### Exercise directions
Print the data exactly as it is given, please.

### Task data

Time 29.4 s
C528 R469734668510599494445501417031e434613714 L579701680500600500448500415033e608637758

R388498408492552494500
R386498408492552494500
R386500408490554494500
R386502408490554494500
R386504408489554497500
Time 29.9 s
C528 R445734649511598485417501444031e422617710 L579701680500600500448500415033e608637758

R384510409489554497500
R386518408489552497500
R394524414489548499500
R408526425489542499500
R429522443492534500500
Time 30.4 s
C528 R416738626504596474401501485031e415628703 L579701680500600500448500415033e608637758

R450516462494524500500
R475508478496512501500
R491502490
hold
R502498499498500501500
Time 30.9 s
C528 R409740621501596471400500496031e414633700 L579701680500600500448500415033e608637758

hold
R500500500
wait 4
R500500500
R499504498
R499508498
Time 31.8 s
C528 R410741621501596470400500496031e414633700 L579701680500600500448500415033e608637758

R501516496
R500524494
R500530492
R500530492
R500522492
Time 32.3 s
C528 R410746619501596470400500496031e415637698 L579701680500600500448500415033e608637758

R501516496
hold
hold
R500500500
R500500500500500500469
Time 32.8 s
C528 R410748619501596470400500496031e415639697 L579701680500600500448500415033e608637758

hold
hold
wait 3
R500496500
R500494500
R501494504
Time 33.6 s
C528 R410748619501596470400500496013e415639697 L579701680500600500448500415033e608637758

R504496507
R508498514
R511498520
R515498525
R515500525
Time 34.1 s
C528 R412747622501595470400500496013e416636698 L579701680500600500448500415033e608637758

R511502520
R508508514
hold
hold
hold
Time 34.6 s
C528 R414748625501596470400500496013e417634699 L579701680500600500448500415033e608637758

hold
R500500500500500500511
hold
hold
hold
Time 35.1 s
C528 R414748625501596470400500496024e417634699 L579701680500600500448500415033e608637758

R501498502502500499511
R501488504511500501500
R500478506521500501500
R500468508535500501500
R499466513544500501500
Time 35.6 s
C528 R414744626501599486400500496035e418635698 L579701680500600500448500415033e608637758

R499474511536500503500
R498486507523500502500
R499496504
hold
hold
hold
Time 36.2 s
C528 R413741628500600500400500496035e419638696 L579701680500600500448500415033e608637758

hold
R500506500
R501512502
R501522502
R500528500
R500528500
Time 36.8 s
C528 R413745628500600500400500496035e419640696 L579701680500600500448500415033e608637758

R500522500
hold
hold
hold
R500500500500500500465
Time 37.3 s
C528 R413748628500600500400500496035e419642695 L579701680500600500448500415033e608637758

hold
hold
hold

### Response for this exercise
Time 29.4 s
C528 R469734668510599494445501417031e434613714 L579701680500600500448500415033e608637758

R388498408492552494500
R386498408492552494500
R386500408490554494500
R386502408490554494500
R386504408489554497500
Time 29.9 s
C528 R445734649511598485417501444031e422617710 L579701680500600500448500415033e608637758

R384510409489554497500
R386518408489552497500
R394524414489548499500
R408526425489542499500
R429522443492534500500
Time 30.4 s
C528 R416738626504596474401501485031e415628703 L579701680500600500448500415033e608637758

R450516462494524500500
R475508478496512501500
R491502490
hold
R502498499498500501500
Time 30.9 s
C528 R409740621501596471400500496031e414633700 L579701680500600500448500415033e608637758

hold
R500500500
wait 4
R500500500
R499504498
R499508498
Time 31.8 s
C528 R410741621501596470400500496031e414633700 L579701680500600500448500415033e608637758

R501516496
R500524494
R500530492
R500530492
R500522492
Time 32.3 s
C528 R410746619501596470400500496031e415637698 L579701680500600500448500415033e608637758

R501516496
hold
hold
R500500500
R500500500500500500469
Time 32.8 s
C528 R410748619501596470400500496031e415639697 L579701680500600500448500415033e608637758

hold
hold
wait 3
R500496500
R500494500
R501494504
Time 33.6 s
C528 R410748619501596470400500496013e415639697 L579701680500600500448500415033e608637758

R504496507
R508498514
R511498520
R515498525
R515500525
Time 34.1 s
C528 R412747622501595470400500496013e416636698 L579701680500600500448500415033e608637758

R511502520
R508508514
hold
hold
hold
Time 34.6 s
C528 R414748625501596470400500496013e417634699 L579701680500600500448500415033e608637758

hold
R500500500500500500511
hold
hold
hold
Time 35.1 s
C528 R414748625501596470400500496024e417634699 L579701680500600500448500415033e608637758

R501498502502500499511
R501488504511500501500
R500478506521500501500
R500468508535500501500
R499466513544500501500
Time 35.6 s
C528 R414744626501599486400500496035e418635698 L579701680500600500448500415033e608637758

R499474511536500503500
R498486507523500502500
R499496504
hold
hold
hold
Time 36.2 s
C528 R413741628500600500400500496035e419638696 L579701680500600500448500415033e608637758

hold
R500506500
R501512502
R501522502
R500528500
R500528500
Time 36.8 s
C528 R413745628500600500400500496035e419640696 L579701680500600500448500415033e608637758

R500522500
hold
hold
hold
R500500500500500500465
Time 37.3 s
C528 R413748628500600500400500496035e419642695 L579701680500600500448500415033e608637758

hold
hold
hold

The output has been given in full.